Rubens Barrichello and Nico Rosberg swap teams for 2010 © LAT
At some point Barrichello clearly found out that Nico was coming, and with Jenson clearly set to stay, he knew that he had to look elsewhere. The Williams seat vacated by Rosberg looked like a good bet. A rival driver manager told me back in Monza that Barrichello would be heading to Grove, although the deal was not confirmed until after Abu Dhabi.
It's tempting to suggest that he committed to Williams too early, and had he waited, he might have retained his seat - and kept Schumacher in his armchair. But once he knew Rosberg was signed it would have been foolish not to find secure employment elsewhere.
The Barrichello/Williams partnership looks to be an interesting one. With Nico Hulkenberg in the other seat Rubens will have a rookie team-mate for the first time since he had Jan Magnussen alongside him at Stewart in 1997. Over the past decade he's had just two partners, Schumacher and Button.

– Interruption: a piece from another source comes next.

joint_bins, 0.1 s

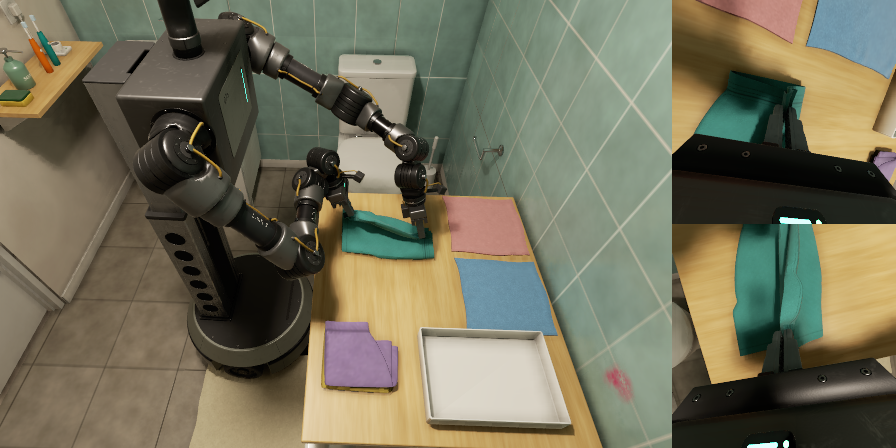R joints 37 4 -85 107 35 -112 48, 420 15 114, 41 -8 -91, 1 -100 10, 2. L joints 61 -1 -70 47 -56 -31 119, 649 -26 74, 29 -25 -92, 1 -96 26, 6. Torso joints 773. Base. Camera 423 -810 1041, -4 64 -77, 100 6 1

Much depends on how the Cosworth engine performs. Rubens continues to push the boundaries as he enters his 18th consecutive season, one that will see him notch up his 300th start ("I don't know if anyone will be able to beat that").
That start record will even remain out of the reach of Schumacher. More than three years older, Michael will take the focus off any questions about Barrichello's age. Not that it ever really was with the man himself - he's just happy to still be out there competing after being all but written off 12 months ago.
"It's a good show how you have to think in life, you have to dream and you have to work for it. I cannot study for an exam and hope God is going to help me, because he's not, but if you do believe and you do work for yourself, things can come around. And I think I am a good example."